事实上,正如 @MaxU 指出的那样,Excel 文件格式错误,但有趣的是,当正确保存为 .xlsx 文件时,它确实可以解决。可能是尝试通过简单地将扩展名更改为 .xlsx 来从以前的 .xls 版本升级无效文件。这两种文件格式不是可以毫无危险地更改扩展名的简单文本文件,而是非常不同的二进制格式。
考虑使用运行 COM 接口wn32com
使用 Excel 的模块将格式错误的文件正确保存到实际的 OpenXML 工作簿中工作簿.另存为 https://msdn.microsoft.com/en-us/library/office/ff841185.aspx方法。注意:此解决方案仅适用于安装了 MS Excel 的 Windows 的 Python。
import pandas as pd
import glob
import win32com.client as win32
xlsxfiles = glob.glob("C:\\Path\\To\\Workbooks\\*.xlsx")
def save_xlsx(srcfile):
try:
newfile = srcfile.replace('.xlsx', '_new.xlsx')
print('Malformed file saved as {}'.format(newfile))
xlApp = win32.gencache.EnsureDispatch('Excel.Application')
wb = xlApp.Workbooks.Open(srcfile)
wb.SaveAs(newfile, 51)
except Exception as e:
print(e)
finally:
wb.Close(True); wb = None
xlApp.Quit; xlApp = None
return newfile
def xl_read():
dfs = []
for f in xlsxfiles:
try:
df = pd.read_excel(f)
except Exception as e:
df = pd.read_excel(save_xlsx(f))
print('File: {}, Shape: {}'.format(f, df.shape))
dfs.append(df)
return pd.concat(dfs)
print('Final dataframe shape: {}'.format(xl_read().shape))
Output (最终数据帧为 330,257 行和 30 列)
File: C:\Path\To\Workbooks\2016-06-20–2016-06-26.xlsx, Shape: (5912, 27)
File: C:\Path\To\Workbooks\2016-06-27–2016-07-03.xlsx, Shape: (5362, 27)
File: C:\Path\To\Workbooks\2016-07-04–2016-07-10.xlsx, Shape: (5387, 27)
File: C:\Path\To\Workbooks\2016-07-11–2016-07-17.xlsx, Shape: (5331, 28)
File: C:\Path\To\Workbooks\2016-08-01–2016-08-07.xlsx, Shape: (4965, 28)
Malformed file saved as C:\Path\To\Workbooks\2016-08-15–2016-08-21_new.xlsx
File: C:\Path\To\Workbooks\2016-08-15–2016-08-21.xlsx, Shape: (5315, 27)
File: C:\Path\To\Workbooks\2016-08-22–2016-08-28.xlsx, Shape: (5179, 27)
File: C:\Path\To\Workbooks\2016-08-29–2016-09-04.xlsx, Shape: (5855, 27)
Malformed file saved as C:\Path\To\Workbooks\2016-09-05–2016-09-11_new.xlsx
File: C:\Path\To\Workbooks\2016-09-05–2016-09-11.xlsx, Shape: (5838, 27)
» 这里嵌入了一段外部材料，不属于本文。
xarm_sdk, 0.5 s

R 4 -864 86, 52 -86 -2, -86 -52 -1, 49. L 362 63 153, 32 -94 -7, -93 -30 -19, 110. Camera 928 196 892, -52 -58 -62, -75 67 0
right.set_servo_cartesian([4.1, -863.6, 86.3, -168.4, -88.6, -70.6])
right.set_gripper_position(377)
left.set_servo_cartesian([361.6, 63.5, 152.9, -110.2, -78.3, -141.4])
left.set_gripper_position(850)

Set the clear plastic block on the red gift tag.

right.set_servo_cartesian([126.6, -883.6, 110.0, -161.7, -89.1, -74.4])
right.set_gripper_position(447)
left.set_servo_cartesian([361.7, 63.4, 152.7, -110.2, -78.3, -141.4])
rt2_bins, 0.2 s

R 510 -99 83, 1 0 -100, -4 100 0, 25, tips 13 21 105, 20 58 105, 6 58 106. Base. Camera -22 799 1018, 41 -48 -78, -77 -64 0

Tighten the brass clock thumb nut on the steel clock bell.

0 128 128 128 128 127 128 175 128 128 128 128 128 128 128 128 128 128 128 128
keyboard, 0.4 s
Malformed file saved as C:\Path\To\Workbooks\2016-09-12–2016-09-18_new.xlsx
File: C:\Path\To\Workbooks\2016-09-12–2016-09-18.xlsx, Shape: (5729, 27)
Malformed file saved as C:\Path\To\Workbooks\2016-09-19–2016-09-25_new.xlsx
File: C:\Path\To\Workbooks\2016-09-19–2016-09-25.xlsx, Shape: (6401, 27)
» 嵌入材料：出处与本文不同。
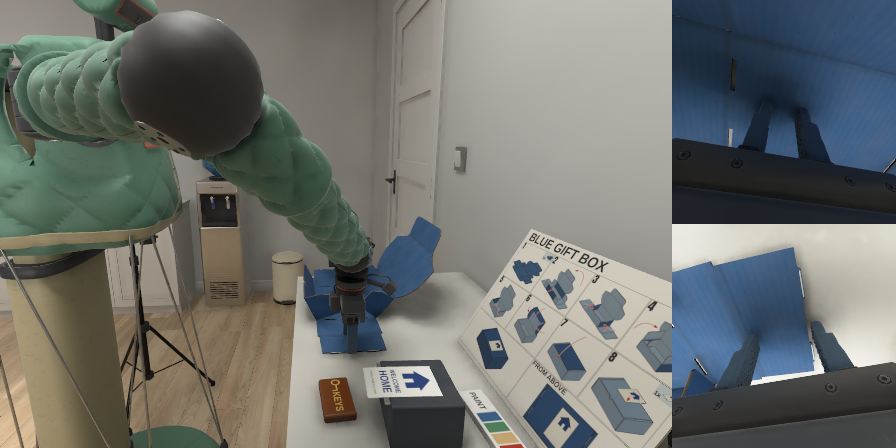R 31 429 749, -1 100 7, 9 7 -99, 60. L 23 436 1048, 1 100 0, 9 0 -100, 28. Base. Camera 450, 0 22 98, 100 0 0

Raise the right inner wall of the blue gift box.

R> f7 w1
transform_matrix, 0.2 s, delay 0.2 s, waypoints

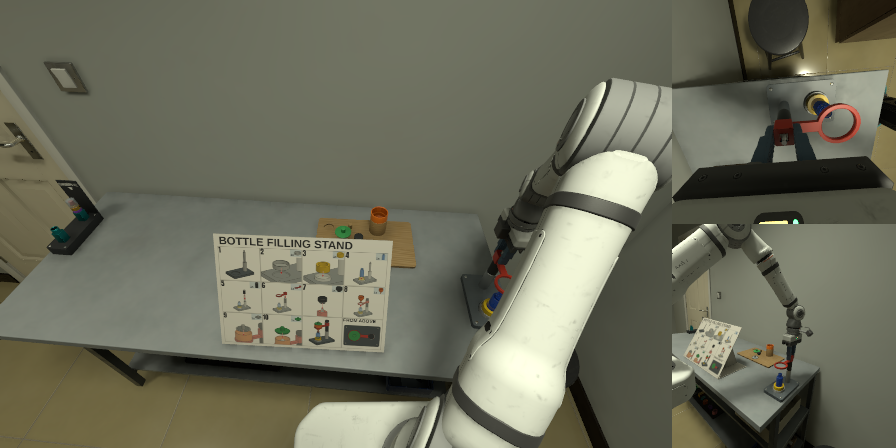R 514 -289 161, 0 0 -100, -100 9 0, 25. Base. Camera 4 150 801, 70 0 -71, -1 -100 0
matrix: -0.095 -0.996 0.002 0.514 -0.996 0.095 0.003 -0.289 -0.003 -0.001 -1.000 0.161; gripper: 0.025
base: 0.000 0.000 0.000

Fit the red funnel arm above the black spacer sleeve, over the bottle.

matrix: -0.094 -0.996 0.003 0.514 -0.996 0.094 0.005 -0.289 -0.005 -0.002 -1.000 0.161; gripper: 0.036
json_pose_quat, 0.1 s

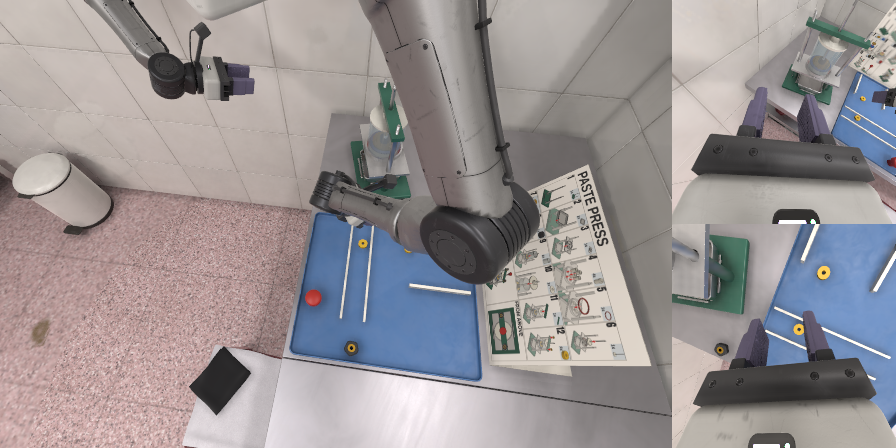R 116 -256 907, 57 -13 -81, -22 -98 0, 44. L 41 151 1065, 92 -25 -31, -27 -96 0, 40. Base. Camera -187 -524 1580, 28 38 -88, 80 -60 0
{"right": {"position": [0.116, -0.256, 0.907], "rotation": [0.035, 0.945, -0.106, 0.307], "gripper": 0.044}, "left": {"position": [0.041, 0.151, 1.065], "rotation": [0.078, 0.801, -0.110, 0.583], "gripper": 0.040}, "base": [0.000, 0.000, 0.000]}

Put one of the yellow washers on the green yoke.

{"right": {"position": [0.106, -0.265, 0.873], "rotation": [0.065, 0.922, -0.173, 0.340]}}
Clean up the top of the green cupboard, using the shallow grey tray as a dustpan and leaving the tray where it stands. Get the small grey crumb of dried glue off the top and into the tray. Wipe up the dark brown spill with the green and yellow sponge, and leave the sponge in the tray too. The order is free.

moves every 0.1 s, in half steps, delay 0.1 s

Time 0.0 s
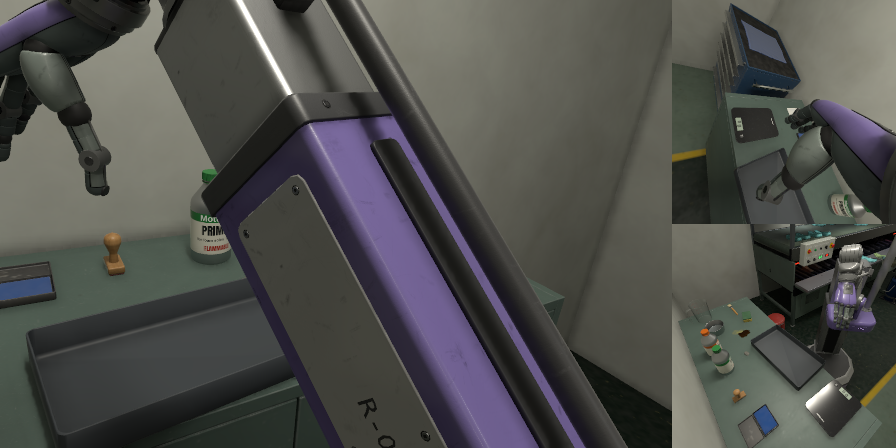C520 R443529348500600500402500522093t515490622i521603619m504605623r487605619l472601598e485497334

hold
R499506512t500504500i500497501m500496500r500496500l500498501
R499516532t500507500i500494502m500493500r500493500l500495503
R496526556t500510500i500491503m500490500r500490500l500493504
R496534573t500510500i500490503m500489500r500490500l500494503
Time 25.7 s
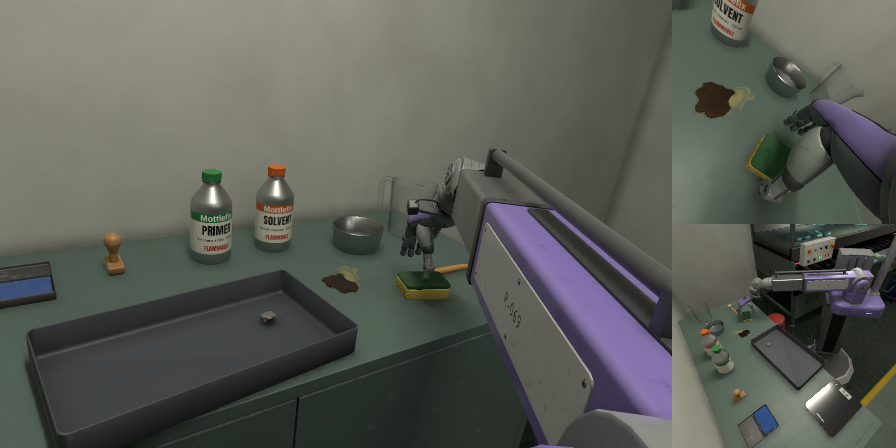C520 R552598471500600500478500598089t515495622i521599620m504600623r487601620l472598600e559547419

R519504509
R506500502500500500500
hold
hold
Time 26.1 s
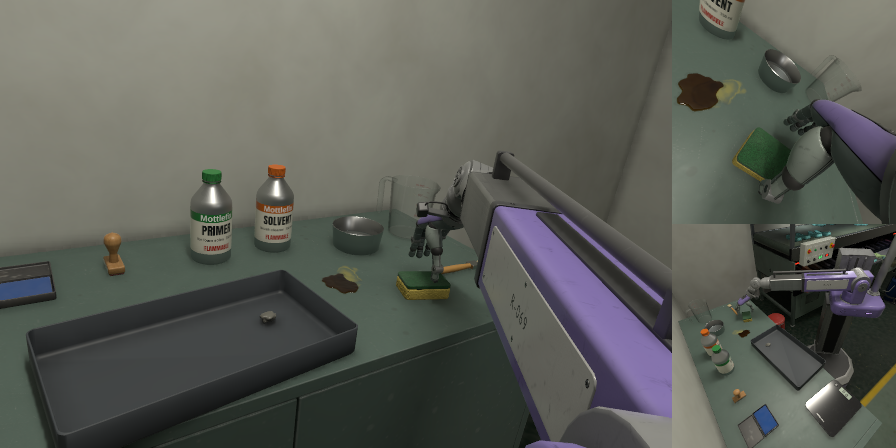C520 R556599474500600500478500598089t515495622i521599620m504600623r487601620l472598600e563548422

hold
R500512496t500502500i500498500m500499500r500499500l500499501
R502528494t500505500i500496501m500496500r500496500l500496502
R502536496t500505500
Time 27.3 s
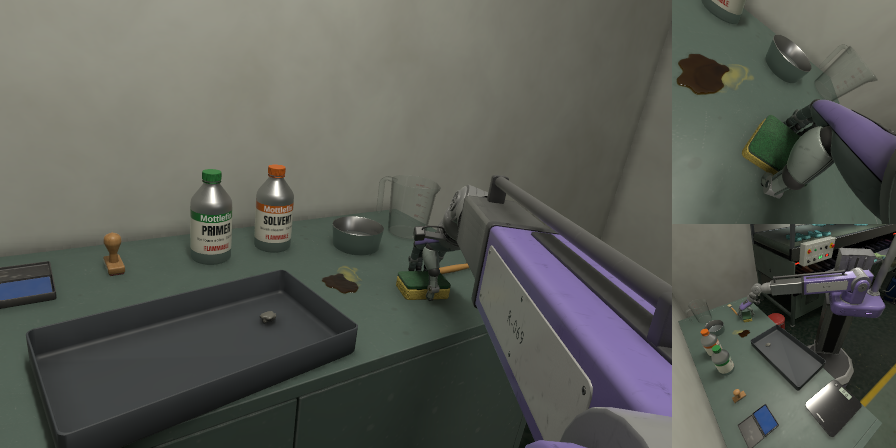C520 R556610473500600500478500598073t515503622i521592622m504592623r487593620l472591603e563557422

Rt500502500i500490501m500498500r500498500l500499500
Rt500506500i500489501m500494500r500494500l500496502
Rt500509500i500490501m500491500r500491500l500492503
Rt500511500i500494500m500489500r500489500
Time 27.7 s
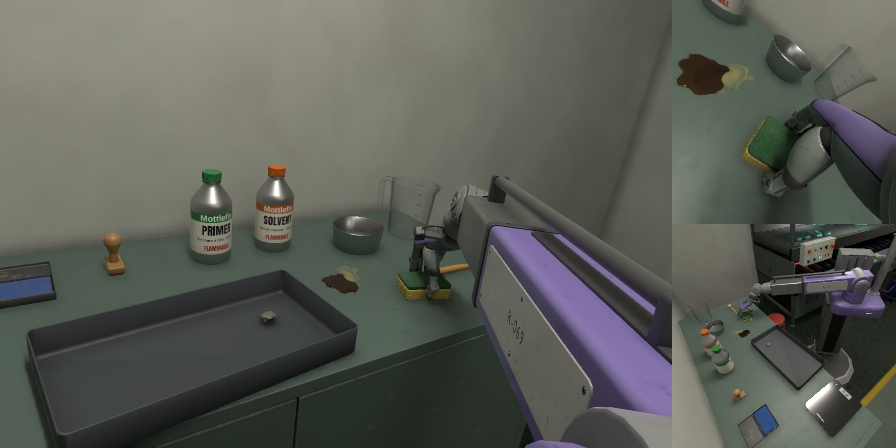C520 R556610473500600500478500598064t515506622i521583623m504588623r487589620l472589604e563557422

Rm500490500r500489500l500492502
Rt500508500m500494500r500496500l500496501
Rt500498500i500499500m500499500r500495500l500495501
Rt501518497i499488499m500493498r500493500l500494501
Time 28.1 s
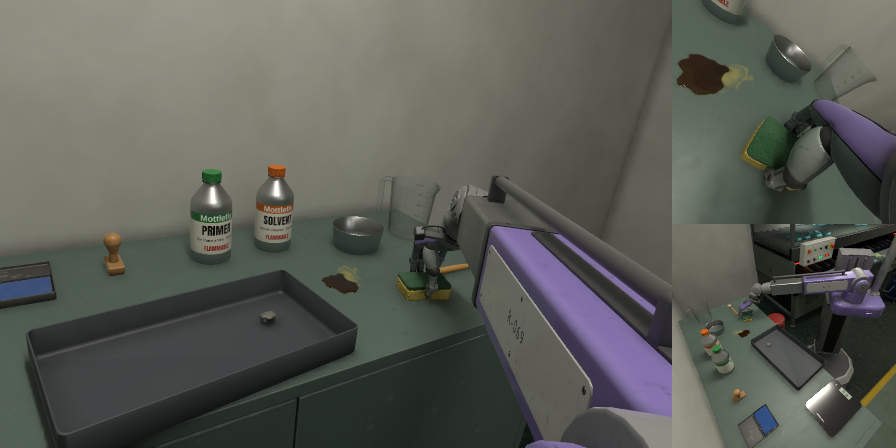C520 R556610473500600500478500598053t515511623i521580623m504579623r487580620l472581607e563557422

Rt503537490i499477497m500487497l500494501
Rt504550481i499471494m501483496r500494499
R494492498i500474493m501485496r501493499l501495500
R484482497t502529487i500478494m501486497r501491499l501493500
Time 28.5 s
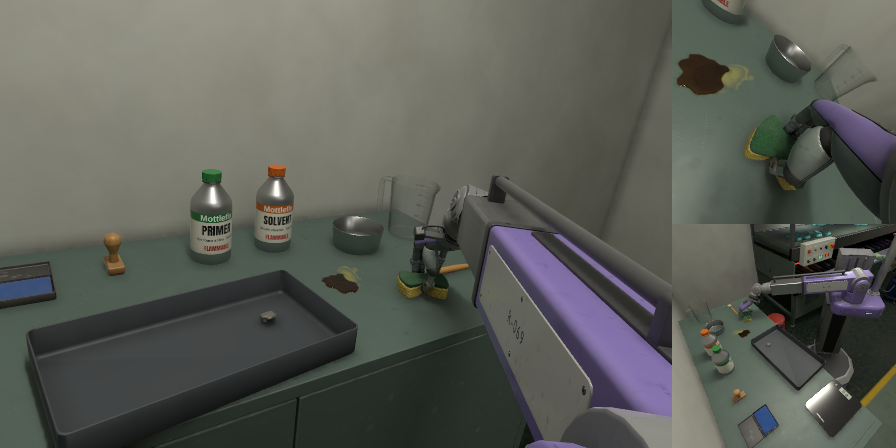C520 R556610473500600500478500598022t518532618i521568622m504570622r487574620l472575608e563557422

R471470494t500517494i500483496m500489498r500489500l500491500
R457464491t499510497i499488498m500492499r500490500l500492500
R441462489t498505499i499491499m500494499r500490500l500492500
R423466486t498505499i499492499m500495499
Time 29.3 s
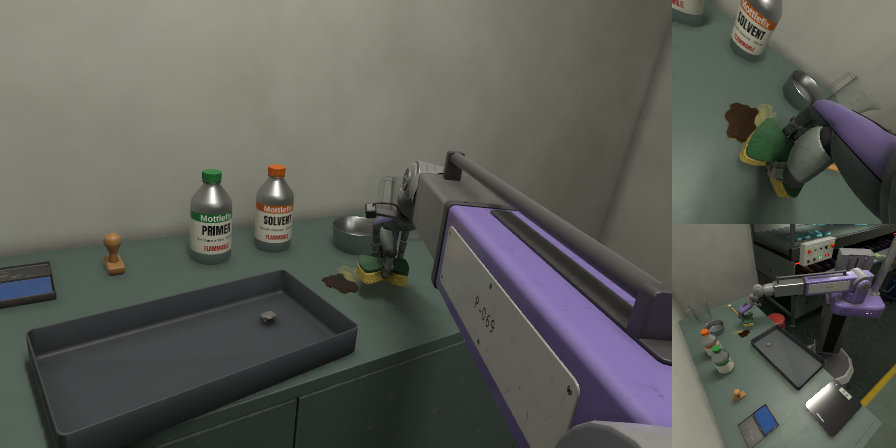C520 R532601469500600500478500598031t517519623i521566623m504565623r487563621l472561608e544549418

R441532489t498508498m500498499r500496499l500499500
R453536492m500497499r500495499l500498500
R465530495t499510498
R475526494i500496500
File: C:\Path\To\Workbooks\2016-09-26–2016-10-02.xlsx, Shape: (7018, 27)
File: C:\Path\To\Workbooks\2016-09.xlsx, Shape: (23874, 27)
File: C:\Path\To\Workbooks\2016-10-03–2016-10-09.xlsx, Shape: (6587, 27)
Malformed file saved as C:\Path\To\Workbooks\2016-10-10–2016-10-12_new.xlsx
File: C:\Path\To\Workbooks\2016-10-10–2016-10-12.xlsx, Shape: (2883, 27)
Malformed file saved as C:\Path\To\Workbooks\2016-10-10–2016-10-13_new.xlsx
File: C:\Path\To\Workbooks\2016-10-10–2016-10-13.xlsx, Shape: (4174, 27)
Malformed file saved as C:\Path\To\Workbooks\2016-10-17–2016-10-20_new.xlsx
File: C:\Path\To\Workbooks\2016-10-17–2016-10-20.xlsx, Shape: (4560, 27)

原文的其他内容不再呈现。